IMMUTA_USER_MAPPING_IAMID

Default value: bim

Denotes which IAM in Immuta should be used when mapping the current Spark user's username to a userid in Immuta. This defaults to Immuta's internal IAM (bim) but should be updated to reflect an actual production IAM.

In the context of the Databricks Spark integration, Immuta uses the term ephemeral to describe data sources where the associated compute resources can vary over time. This means that the compute bound to these data sources is not fixed and can change. All Databricks data sources in Immuta are ephemeral.

Ephemeral overrides are specific to each data source and user. They effectively bind cluster compute resources to a data source for a given user. Immuta uses these overrides to determine which cluster compute to use when connecting to Databricks for various maintenance operations.

The operations that use the ephemeral overrides include

• Visibility checks on the data source for a particular user.

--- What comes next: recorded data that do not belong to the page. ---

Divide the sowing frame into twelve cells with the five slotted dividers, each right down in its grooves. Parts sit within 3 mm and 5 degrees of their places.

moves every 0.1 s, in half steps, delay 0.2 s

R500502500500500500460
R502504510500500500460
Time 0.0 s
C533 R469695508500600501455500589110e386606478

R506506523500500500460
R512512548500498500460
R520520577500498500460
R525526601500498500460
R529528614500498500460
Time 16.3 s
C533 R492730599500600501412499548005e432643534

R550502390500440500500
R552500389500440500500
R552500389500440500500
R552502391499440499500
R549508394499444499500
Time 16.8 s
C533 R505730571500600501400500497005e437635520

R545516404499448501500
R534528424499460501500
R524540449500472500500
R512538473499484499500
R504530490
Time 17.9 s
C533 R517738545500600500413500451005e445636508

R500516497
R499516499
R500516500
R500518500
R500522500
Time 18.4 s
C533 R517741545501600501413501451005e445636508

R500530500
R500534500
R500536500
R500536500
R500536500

These checks assess how to apply row-level policies for specific users.

• Stats collection triggered by a specific user.

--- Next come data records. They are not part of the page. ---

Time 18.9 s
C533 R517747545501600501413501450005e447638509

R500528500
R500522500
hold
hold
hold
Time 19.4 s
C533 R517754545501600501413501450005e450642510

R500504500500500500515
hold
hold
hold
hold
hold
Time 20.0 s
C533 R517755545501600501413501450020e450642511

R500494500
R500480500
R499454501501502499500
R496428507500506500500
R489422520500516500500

• Validating a custom WHERE clause policy against a data source. When owners or governors create custom WHERE clause policies, Immuta uses compute resources to validate the SQL in the policy. In this case, the ephemeral overrides for the user writing the policy are used to contact a cluster for SQL validation.

• High cardinality column detection. Certain advanced policy types (e.g., minimization) in Immuta require a high cardinality column, and that column is computed on data source creation. It can be recomputed on demand and, if so, will use the ephemeral overrides for the user requesting computation.

Triggering an ephemeral override request

An ephemeral override request can be triggered when a user queries the securable corresponding to a data source in a Databricks cluster with the Spark plug-in configured. The actual triggering of this request depends on the configuration settings.

Ephemeral overrides can also be set for a data source in the Immuta UI by navigating to a data source page, clicking on the data source actions button, and selecting Ephemeral overrides from the dropdown menu.

Ephemeral override requests made from a cluster for data sources and users where ephemeral overrides were set in the UI will not be successful.

If ephemeral overrides are never set (either through the user interface or the cluster configuration), the system will continue to use the connection details directly associated with the data source, which are set during data source registration.

Configuring overrides in Immuta-enabled clusters

Ephemeral overrides can be problematic in environments that have a dedicated cluster to handle maintenance activities, since ephemeral overrides can cause these operations to execute on a different cluster than the dedicated one.

To reduce the risk that a user has overrides set to a cluster (or multiple clusters) that aren't currently up, complete one of the following actions:

• Direct all clusters' HTTP paths for overrides to a cluster dedicated for metadata queries using the IMMUTA_EPHEMERAL_HOST_OVERRIDE_HTTPPATH Spark environment variable.

• Disable ephemeral overrides completely by setting the IMMTUA_EPHEMERAL_HOST_OVERRIDE Spark environment variable to false.